20 autocorrelation
See the temperatures for Jerusalem in a 4-day interval:
20.1 question
If I know the temperature right now, what does that tell me about the temperature 10 minutes from now? How about 100 minutes? 1000 minutes?
To answer this, we need to talk about autocorrelation. Let’s start by introducing the necessary concepts.
20.2 mean and standard deviation
Let’s call our time series from above \(X\), and its length \(N\). Then:
\[ \begin{aligned} \text{mean}& &\mu &= \frac{\displaystyle\sum_{i=1}^N X_i}{N} \\ \text{standard deviation}& &\sigma &= \sqrt{\frac{\displaystyle\sum_{i=1}^N (X_i-\mu)^2}{N}} \end{aligned} \]
The mean and standard deviation can be visualized thus:
One last basic concept we need is the expected value: \[ E[X] = \sum_{i=1}^N X_i p_i \]
For our time series, the probability \(p_i\) that a given point \(X_i\) is in the dataset is simply \(1/N\), therefore the expectation becomes
\[ E[X] = \frac{\displaystyle\sum_{i=1}^N X_i}{N} \]
20.3 autocorrelation
The autocorrelation of a time series \(X\) is the answer to the following question:
if we shift \(X\) by \(\tau\) units, how similar will this be to the original signal?
In other words:
how correlated are \(X(t)\) and \(X(t+\tau)\)?
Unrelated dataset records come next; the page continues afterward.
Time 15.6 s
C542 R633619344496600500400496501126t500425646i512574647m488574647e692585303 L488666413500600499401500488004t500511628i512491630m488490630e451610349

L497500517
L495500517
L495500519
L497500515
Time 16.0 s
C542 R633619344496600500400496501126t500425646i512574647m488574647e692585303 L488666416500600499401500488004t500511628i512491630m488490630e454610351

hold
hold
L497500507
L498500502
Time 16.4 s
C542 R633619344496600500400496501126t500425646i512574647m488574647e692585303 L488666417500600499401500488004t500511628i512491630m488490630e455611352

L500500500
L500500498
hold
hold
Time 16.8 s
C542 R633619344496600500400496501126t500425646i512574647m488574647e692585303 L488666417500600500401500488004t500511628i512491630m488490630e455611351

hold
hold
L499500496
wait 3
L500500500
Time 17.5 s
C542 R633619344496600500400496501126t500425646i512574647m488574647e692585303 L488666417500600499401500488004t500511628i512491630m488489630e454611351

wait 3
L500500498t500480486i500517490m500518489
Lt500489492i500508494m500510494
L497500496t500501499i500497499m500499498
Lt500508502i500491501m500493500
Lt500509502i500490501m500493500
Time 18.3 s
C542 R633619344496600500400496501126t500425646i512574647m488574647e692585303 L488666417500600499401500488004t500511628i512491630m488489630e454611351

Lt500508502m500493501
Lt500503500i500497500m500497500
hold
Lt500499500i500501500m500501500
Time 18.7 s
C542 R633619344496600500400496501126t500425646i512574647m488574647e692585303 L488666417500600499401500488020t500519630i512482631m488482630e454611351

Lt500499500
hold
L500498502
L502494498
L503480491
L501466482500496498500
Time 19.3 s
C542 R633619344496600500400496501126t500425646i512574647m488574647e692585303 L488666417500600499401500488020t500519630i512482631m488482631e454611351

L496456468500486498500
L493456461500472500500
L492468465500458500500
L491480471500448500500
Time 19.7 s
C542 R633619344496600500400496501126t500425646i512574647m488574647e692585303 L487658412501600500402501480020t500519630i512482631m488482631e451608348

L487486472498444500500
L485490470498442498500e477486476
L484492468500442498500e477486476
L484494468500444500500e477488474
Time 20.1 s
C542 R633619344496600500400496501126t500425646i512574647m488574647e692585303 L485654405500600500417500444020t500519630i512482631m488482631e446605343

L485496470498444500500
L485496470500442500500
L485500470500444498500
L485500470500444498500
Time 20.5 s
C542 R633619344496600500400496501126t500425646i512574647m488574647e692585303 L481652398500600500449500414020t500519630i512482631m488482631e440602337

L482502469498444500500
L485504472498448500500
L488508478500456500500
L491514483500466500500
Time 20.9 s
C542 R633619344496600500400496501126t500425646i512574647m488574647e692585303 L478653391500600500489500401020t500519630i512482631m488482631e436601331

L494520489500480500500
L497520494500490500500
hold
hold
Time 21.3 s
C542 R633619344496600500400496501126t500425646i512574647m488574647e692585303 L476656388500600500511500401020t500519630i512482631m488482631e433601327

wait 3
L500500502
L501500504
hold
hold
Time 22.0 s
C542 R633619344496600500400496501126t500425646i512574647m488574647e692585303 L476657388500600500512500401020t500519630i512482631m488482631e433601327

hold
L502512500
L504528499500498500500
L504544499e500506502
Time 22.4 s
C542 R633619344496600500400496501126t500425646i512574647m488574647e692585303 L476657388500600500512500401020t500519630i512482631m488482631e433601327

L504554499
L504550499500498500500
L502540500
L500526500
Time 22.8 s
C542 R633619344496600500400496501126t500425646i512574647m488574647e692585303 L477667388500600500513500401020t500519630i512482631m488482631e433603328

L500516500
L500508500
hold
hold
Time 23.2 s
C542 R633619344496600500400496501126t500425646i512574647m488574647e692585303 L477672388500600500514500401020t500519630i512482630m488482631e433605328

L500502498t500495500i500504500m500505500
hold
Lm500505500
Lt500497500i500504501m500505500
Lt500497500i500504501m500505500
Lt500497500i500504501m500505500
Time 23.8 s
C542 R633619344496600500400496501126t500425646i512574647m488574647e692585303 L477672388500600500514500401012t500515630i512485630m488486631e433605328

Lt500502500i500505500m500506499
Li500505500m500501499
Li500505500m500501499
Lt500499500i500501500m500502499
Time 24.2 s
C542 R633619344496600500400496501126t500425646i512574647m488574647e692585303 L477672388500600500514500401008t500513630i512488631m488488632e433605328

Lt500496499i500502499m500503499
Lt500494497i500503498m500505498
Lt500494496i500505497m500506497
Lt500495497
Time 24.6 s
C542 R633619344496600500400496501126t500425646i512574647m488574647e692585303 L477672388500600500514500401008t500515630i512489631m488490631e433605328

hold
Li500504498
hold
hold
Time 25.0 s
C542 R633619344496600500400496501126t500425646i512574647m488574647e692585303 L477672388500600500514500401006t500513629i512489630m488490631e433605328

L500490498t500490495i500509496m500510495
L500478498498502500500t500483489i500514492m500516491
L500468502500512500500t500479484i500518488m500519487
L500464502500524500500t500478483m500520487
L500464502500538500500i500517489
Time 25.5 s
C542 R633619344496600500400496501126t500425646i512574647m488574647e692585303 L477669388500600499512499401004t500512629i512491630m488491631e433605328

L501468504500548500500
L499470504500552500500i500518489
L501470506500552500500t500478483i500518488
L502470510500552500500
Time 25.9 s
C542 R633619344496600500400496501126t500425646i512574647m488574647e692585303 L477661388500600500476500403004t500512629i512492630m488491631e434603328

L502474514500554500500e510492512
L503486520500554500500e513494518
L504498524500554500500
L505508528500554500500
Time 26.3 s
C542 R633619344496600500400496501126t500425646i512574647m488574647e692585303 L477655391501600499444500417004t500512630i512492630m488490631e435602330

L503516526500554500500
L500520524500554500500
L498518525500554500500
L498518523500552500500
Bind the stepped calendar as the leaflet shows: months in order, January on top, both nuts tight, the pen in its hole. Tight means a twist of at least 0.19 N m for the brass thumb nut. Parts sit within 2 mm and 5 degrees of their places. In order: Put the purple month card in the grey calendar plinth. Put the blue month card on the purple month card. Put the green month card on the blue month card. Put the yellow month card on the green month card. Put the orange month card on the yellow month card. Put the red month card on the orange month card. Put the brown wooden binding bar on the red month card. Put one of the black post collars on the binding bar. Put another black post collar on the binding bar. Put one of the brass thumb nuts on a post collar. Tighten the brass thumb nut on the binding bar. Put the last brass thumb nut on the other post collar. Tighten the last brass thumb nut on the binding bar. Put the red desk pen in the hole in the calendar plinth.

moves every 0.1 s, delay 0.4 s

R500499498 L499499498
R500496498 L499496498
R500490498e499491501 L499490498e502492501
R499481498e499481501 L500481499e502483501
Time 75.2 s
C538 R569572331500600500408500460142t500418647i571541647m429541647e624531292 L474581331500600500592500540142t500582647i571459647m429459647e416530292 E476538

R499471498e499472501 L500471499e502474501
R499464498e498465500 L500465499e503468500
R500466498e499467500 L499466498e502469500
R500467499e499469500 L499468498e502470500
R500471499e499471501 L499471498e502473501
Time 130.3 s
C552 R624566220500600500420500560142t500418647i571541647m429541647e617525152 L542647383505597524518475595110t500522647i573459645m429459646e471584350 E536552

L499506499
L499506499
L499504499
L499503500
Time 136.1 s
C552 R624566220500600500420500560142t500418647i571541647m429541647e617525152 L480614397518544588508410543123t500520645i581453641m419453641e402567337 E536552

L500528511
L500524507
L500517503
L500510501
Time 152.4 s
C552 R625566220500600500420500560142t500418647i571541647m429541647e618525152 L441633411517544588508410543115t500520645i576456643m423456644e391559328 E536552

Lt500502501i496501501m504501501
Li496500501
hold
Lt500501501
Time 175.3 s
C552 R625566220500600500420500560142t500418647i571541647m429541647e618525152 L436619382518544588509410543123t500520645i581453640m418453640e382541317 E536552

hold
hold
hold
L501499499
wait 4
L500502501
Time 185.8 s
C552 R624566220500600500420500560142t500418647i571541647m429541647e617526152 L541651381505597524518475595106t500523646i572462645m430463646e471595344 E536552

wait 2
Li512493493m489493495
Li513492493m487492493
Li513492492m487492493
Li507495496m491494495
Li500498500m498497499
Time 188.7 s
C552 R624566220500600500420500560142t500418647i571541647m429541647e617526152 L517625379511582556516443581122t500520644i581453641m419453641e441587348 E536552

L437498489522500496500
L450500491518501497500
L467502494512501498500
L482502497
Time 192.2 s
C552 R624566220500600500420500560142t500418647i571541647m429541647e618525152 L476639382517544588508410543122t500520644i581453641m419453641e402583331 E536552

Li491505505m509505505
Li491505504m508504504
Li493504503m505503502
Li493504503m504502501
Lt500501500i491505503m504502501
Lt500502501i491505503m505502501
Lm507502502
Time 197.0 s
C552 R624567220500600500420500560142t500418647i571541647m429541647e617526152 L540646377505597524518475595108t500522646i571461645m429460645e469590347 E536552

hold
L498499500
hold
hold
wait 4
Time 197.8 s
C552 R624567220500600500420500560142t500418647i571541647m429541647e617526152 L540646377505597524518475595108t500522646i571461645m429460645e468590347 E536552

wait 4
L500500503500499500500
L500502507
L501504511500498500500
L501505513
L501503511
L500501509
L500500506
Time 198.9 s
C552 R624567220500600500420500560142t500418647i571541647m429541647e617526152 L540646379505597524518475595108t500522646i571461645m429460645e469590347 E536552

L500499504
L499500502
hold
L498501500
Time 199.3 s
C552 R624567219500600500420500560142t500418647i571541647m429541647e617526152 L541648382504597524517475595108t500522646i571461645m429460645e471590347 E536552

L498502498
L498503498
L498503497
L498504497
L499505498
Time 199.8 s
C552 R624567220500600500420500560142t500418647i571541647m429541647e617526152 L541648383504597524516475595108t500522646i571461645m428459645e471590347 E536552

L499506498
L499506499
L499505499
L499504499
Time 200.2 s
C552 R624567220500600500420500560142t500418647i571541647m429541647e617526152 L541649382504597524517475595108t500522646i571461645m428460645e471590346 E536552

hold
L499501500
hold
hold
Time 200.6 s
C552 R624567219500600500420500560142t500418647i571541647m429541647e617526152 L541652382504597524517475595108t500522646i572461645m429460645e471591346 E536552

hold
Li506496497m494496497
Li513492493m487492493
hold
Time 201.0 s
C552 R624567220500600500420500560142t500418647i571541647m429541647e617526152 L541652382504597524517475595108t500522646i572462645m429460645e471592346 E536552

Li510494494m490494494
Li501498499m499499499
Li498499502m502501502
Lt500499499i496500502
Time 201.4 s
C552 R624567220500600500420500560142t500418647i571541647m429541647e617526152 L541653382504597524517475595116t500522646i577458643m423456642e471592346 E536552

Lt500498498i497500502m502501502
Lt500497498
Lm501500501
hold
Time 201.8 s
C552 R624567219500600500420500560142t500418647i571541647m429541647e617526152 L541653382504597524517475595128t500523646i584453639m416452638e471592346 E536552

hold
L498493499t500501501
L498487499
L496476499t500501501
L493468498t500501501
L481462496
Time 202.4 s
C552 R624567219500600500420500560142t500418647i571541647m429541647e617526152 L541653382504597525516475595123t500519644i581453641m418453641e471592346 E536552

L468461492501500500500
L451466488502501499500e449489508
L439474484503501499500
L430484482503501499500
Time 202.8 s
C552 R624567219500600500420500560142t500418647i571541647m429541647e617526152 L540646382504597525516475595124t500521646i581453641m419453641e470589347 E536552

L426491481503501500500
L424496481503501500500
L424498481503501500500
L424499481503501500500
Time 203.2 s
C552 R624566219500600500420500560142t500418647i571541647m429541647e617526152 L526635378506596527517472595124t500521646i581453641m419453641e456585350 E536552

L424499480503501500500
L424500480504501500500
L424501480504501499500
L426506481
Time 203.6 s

Using the Pearson correlation coefficient
Pearson correlation coefficient between \(X\) and \(Y\): \[ \rho_{X,Y} = \frac{E\left[ (X - \mu_X)(X_Y - \mu_Y) \right]}{\sigma_X\sigma_Y} \]
we get
\[ \rho_{XX}(\tau) = \frac{E\left[ (X_t - \mu)(X_{t+\tau} - \mu) \right]}{\sigma^2} \]
A video is worth a billion words, so let’s see the autocorrelation in action:
A few comments:
- The autocorrelation for \(\tau=0\) (zero shift) is always 1.
[Can you prove this? All the necessary equations are above!]